RELATED: Before You Ask When I’m Having Another Baby, Consider This

I remember thinking how crazy this question was, I mean his umbilical stump hadn’t even fallen off yet, and I was still recovering from a 25-hour long labor. I laughed and shrugged as we said our goodbyes.

Little did I know that question would be asked on repeat like Baby Shark on a toddler’s playlist.

The tone, however, began to change the older my son got. Now the question was met with concerned glares and judgment. I noticed that the taller my child became the question transformed from, “When is the next one?” to “Do you JUST have one?” or “Is he your ONLY one?” or even simply “JUST him?”

Most of the time, I answer the questions superficially because I am usually asked these questions when I am trying to get out of Target quickly before I get sucked into the vortex known as the Hearth & Hand section yet again. Half of the time, my yes is sufficient and the conversation ends, but every once in a while, I get the follow-up responses of, “That’s a shame.” “Don’t you want to give him a brother?” “Only children have a hard time in life.” And once, “Only children are weird.”

You see there is nothing superficial about the truth behind my yes.

It has layers that would cause discomfort if I were to choose to drop the truth bomb on a person as they stood in line waiting to pay for kitty litter and TV dinners. So, I smile. I even smiled, through gritted teeth, when a friend told me, “You are not a REAL mom until you have your second.”

RELATED: God Chose Me to Raise an Only Child

I smile, but the truth is my son is more than JUST an only child.
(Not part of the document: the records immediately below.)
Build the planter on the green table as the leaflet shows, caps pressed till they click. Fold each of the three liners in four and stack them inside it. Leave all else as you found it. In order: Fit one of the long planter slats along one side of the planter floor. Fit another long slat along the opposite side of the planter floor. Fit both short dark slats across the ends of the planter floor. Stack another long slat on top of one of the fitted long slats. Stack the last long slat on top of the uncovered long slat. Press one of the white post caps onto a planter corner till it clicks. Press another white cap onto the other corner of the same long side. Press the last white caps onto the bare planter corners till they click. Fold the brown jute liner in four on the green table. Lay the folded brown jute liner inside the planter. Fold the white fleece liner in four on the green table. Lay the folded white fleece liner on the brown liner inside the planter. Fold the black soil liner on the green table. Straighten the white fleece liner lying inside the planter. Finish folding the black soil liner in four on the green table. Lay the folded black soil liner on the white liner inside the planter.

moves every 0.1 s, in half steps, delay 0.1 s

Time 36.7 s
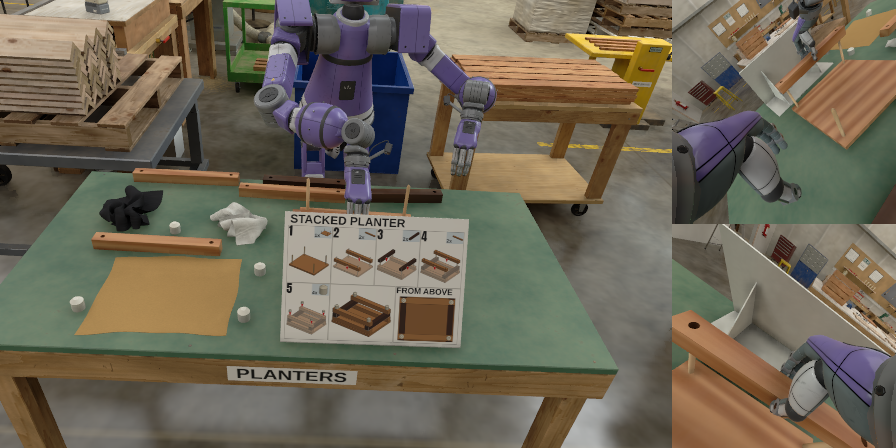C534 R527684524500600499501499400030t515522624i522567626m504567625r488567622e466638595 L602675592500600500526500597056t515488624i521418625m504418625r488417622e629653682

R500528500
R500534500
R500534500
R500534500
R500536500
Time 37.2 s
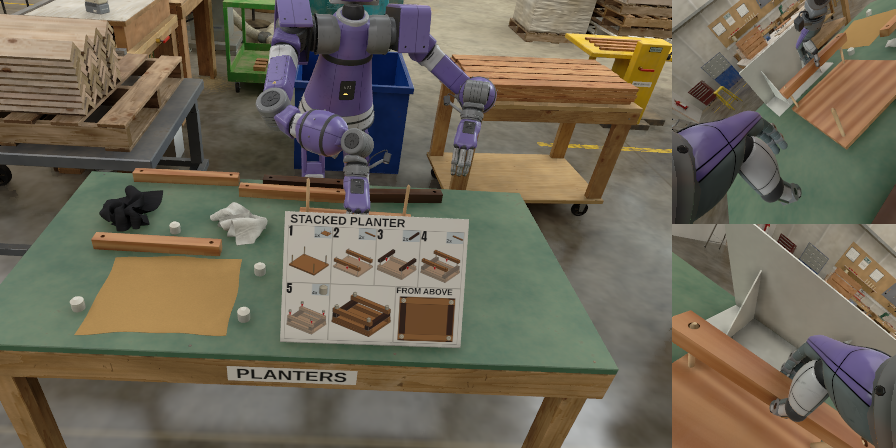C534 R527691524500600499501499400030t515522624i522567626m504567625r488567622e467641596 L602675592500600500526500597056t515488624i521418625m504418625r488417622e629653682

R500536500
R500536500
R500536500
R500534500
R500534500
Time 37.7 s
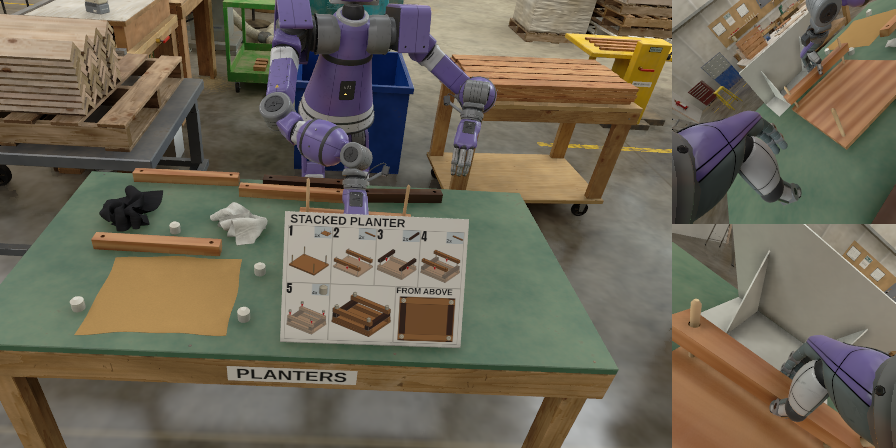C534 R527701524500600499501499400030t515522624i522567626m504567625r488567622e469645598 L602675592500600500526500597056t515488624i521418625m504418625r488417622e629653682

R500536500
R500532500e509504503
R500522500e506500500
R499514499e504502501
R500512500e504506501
He is an answered prayer after devastating losses. He is the younger sibling of two babies in Heaven, whom he often talks about. He makes friends wherever we go. He is wise beyond his years from spending so much time at the grownup table. He is compassionate and absolutely hysterical. He is not JUST an only child.

I smile because I am a mother of three, even if you only see one. I stay up late and wake up early, I hold a bucket to catch vomit in the middle of the night, I make mistakes, I say I love you.

I am just as much of a mother as the next.

While having one child was not our plan, we have learned to embrace the positives. It is easier to travel, easier to find a babysitter for date nights, less money to save for college, we have more free time and more time to give him. Of course, with all positives there comes challenges, too.

RELATED: Is Having An Only Child Such a Sin?

During the pandemic as we all self-quarantined, we witnessed absolute strength in our son as he fought loneliness. While his days had always been surrounded by other children, despite not having siblings, he was now secluded. There were no afterschool activities, recess, or sports practices to attend anymore. He felt that and it worried us. Luckily, we live in a world with WiFi and FaceTime, but it is not the same. Prior to the pandemic, my husband and I would joke that it was as if we had our own quirky third wheel friend, like Cameron from Ferris Buller, who sits in between us on the couch during movie night stealing all our popcorn.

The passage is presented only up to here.